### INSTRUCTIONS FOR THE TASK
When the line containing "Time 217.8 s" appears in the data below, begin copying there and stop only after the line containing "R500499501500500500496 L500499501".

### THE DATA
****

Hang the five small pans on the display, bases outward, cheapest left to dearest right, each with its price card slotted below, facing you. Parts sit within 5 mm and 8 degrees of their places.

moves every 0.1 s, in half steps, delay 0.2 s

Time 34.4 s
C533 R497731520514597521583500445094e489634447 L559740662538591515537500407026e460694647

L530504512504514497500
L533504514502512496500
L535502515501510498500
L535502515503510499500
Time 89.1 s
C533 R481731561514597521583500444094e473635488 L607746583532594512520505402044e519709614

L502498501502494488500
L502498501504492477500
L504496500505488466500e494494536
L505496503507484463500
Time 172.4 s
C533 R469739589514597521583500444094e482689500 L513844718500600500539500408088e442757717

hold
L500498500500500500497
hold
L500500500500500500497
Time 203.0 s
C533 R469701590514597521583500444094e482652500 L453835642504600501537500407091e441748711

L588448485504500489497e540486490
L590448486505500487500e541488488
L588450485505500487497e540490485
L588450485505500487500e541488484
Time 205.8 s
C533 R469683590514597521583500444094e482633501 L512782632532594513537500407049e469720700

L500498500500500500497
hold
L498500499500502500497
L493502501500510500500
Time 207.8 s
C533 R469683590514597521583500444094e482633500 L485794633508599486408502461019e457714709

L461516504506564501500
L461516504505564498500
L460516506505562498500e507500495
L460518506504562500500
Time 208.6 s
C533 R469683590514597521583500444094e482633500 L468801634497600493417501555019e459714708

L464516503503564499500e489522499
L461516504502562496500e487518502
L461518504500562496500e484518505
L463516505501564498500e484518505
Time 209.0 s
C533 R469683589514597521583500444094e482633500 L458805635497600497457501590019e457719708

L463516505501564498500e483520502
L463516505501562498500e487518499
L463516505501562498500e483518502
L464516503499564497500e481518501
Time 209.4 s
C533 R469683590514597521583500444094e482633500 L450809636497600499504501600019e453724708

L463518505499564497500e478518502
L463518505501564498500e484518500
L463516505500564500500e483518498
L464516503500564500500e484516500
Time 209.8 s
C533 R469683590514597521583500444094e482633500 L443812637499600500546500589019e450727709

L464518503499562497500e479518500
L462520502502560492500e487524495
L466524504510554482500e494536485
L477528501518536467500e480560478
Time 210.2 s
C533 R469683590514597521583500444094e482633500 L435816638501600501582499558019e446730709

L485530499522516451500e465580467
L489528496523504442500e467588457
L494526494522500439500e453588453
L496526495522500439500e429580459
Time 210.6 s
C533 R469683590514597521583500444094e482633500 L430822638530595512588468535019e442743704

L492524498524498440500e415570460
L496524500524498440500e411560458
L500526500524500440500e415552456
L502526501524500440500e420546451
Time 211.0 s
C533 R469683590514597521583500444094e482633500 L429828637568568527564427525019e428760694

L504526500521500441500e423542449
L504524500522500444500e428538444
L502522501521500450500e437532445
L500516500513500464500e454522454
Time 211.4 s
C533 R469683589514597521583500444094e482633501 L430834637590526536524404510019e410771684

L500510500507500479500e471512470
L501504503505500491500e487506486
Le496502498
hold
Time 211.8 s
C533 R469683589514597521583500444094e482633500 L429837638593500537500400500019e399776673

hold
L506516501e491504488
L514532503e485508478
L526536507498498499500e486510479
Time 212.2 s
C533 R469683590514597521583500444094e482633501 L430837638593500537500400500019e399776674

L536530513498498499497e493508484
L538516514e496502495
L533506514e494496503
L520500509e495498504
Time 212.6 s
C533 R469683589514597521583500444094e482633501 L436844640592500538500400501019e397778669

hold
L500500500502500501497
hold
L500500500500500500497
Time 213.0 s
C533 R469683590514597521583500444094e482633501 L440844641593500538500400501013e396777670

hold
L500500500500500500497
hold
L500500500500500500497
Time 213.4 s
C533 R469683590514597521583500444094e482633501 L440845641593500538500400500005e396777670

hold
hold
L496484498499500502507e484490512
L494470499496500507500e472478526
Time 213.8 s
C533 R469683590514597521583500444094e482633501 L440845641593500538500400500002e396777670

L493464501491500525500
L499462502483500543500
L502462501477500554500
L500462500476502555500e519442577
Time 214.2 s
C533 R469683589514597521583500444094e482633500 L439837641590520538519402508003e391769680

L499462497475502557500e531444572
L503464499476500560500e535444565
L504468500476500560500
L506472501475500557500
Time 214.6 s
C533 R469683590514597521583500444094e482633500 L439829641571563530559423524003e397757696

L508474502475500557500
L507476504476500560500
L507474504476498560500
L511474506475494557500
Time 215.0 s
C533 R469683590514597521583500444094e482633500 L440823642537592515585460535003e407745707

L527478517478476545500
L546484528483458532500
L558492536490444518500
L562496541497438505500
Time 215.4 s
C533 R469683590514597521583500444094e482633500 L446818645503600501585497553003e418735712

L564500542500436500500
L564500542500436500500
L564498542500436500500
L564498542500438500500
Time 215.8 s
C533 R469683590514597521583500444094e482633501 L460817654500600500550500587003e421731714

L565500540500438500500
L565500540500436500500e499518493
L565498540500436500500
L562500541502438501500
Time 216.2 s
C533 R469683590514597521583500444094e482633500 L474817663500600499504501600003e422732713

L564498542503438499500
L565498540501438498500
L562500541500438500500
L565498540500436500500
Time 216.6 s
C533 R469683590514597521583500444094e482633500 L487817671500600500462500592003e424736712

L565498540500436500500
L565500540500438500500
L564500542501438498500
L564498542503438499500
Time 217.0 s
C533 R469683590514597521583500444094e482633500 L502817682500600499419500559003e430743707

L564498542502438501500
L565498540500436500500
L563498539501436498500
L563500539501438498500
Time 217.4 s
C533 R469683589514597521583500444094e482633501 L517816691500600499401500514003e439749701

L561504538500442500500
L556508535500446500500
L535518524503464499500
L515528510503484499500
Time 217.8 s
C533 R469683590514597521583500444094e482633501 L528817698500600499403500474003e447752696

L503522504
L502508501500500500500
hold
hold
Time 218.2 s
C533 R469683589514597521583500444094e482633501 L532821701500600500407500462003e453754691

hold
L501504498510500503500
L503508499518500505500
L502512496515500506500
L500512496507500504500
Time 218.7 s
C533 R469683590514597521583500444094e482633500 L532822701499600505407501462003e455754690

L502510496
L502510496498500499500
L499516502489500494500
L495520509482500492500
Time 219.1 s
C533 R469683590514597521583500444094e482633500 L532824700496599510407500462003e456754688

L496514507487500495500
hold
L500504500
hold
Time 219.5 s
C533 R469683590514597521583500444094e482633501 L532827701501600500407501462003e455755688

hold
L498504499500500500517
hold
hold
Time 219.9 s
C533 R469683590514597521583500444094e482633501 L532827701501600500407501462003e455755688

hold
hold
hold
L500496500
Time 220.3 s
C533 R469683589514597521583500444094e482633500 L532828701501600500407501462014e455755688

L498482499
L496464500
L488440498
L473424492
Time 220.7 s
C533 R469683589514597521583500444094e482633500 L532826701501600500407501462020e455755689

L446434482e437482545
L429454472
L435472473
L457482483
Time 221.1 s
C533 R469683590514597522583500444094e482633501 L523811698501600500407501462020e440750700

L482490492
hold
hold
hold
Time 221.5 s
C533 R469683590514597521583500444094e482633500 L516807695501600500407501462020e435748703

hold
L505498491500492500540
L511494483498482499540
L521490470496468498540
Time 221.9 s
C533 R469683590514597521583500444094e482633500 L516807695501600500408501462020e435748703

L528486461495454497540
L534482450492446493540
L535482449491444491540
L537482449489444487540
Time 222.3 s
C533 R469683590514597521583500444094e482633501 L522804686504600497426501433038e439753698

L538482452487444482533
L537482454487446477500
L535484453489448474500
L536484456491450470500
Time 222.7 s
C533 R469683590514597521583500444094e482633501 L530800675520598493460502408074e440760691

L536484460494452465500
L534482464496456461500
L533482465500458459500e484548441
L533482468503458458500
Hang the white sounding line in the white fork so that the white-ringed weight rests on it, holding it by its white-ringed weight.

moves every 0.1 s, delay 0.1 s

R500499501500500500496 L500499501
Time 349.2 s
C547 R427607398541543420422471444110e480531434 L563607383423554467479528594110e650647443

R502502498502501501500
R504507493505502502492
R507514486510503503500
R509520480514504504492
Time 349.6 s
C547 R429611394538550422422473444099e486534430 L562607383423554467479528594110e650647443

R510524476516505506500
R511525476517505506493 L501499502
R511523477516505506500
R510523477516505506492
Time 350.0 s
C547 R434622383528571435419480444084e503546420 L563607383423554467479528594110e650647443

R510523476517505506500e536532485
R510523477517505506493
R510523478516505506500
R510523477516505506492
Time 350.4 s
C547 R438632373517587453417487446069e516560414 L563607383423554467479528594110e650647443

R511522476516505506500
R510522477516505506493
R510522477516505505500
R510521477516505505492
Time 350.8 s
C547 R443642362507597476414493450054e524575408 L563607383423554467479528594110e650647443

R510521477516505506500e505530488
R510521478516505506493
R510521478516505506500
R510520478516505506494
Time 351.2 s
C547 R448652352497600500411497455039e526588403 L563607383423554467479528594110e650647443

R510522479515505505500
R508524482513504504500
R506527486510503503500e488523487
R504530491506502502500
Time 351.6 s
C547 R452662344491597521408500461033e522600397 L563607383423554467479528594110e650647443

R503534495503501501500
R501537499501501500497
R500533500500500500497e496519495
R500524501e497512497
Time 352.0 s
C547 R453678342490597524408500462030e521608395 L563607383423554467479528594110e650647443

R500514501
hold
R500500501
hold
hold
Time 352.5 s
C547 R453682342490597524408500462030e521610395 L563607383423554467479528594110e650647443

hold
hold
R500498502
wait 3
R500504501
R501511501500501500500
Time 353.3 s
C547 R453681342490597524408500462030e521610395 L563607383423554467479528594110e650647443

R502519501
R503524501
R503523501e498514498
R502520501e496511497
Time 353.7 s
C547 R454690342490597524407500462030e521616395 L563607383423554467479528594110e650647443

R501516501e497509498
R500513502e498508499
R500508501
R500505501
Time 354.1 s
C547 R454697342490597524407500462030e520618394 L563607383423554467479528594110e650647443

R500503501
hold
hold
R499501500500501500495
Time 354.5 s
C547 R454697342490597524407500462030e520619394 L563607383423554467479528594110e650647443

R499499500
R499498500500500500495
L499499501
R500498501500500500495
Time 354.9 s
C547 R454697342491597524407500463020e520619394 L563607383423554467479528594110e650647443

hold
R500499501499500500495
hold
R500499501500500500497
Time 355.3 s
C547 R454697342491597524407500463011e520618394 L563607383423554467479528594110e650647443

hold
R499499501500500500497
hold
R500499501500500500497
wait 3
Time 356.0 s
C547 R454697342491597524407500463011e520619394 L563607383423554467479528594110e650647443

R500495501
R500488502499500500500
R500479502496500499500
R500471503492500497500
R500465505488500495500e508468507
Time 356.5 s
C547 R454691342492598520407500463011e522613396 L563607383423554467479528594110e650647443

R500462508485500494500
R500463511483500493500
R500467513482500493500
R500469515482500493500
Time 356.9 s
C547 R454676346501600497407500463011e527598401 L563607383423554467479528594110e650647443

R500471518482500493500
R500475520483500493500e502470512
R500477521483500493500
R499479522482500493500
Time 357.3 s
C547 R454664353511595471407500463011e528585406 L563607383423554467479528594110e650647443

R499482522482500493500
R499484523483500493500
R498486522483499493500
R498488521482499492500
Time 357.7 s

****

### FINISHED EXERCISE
Time 217.8 s
C533 R469683590514597521583500444094e482633501 L528817698500600499403500474003e447752696

L503522504
L502508501500500500500
hold
hold
Time 218.2 s
C533 R469683589514597521583500444094e482633501 L532821701500600500407500462003e453754691

hold
L501504498510500503500
L503508499518500505500
L502512496515500506500
L500512496507500504500
Time 218.7 s
C533 R469683590514597521583500444094e482633500 L532822701499600505407501462003e455754690

L502510496
L502510496498500499500
L499516502489500494500
L495520509482500492500
Time 219.1 s
C533 R469683590514597521583500444094e482633500 L532824700496599510407500462003e456754688

L496514507487500495500
hold
L500504500
hold
Time 219.5 s
C533 R469683590514597521583500444094e482633501 L532827701501600500407501462003e455755688

hold
L498504499500500500517
hold
hold
Time 219.9 s
C533 R469683590514597521583500444094e482633501 L532827701501600500407501462003e455755688

hold
hold
hold
L500496500
Time 220.3 s
C533 R469683589514597521583500444094e482633500 L532828701501600500407501462014e455755688

L498482499
L496464500
L488440498
L473424492
Time 220.7 s
C533 R469683589514597521583500444094e482633500 L532826701501600500407501462020e455755689

L446434482e437482545
L429454472
L435472473
L457482483
Time 221.1 s
C533 R469683590514597522583500444094e482633501 L523811698501600500407501462020e440750700

L482490492
hold
hold
hold
Time 221.5 s
C533 R469683590514597521583500444094e482633500 L516807695501600500407501462020e435748703

hold
L505498491500492500540
L511494483498482499540
L521490470496468498540
Time 221.9 s
C533 R469683590514597521583500444094e482633500 L516807695501600500408501462020e435748703

L528486461495454497540
L534482450492446493540
L535482449491444491540
L537482449489444487540
Time 222.3 s
C533 R469683590514597521583500444094e482633501 L522804686504600497426501433038e439753698

L538482452487444482533
L537482454487446477500
L535484453489448474500
L536484456491450470500
Time 222.7 s
C533 R469683590514597521583500444094e482633501 L530800675520598493460502408074e440760691

L536484460494452465500
L534482464496456461500
L533482465500458459500e484548441
L533482468503458458500
Hang the white sounding line in the white fork so that the white-ringed weight rests on it, holding it by its white-ringed weight.

moves every 0.1 s, delay 0.1 s

R500499501500500500496 L500499501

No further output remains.